Hadas, Edyta, Borkowski, Andrzej, Estornell, Javier, Tymkow, Przemyslaw
GIScience & remote sensing 2017 v.54 no.6 pp. 898-917
Olea europaea, algorithms, correlation, olives, orchards, principal component analysis, remote sensing, trees, Spain
The aim of this study is to present an automatic approach for olive tree dendrometric parameter estimation from airborne laser scanning (ALS) data. The proposed method is based on a unique combination of the alpha-shape algorithm applied to normalized point cloud and principal component analysis. A key issue of the alpha-shape algorithm is to define the α parameter, as it directly affects the crown delineation results. We propose to adjust this parameter based on a group of representative trees in an orchard for which the classical field measurements were performed.
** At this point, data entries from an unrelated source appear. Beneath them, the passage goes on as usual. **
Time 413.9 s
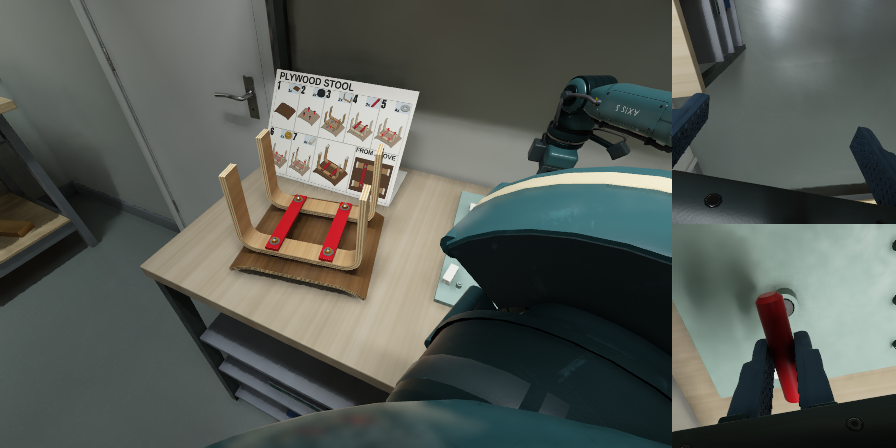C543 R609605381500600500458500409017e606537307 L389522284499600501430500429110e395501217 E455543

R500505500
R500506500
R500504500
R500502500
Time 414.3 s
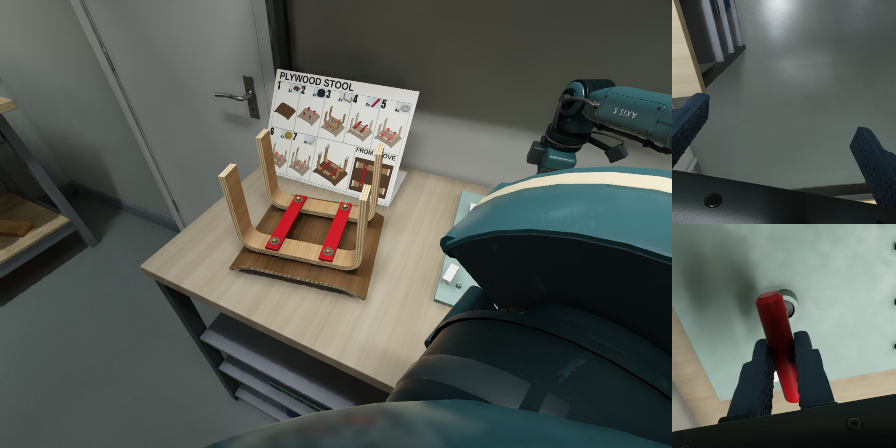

The best value of the α parameter is one whose correlation coefficient of dendrometric parameters between field measurements and estimated values is the highest. We determined crown diameters as principal components of ALS points representing a delineated crown. The method was applied to a test area of an olive orchard in Spain. The tree dendrometric parameters estimated from ALS data were compared with field measurements to assess the quality of the developed approach. We found the method to be equally good or even superior to previously investigated semi-automatic methods. The average error is 19% for tree height, 53% for crown base height, and 13% and 9% for the length of the longer diameter and perpendicular diameter, respectively.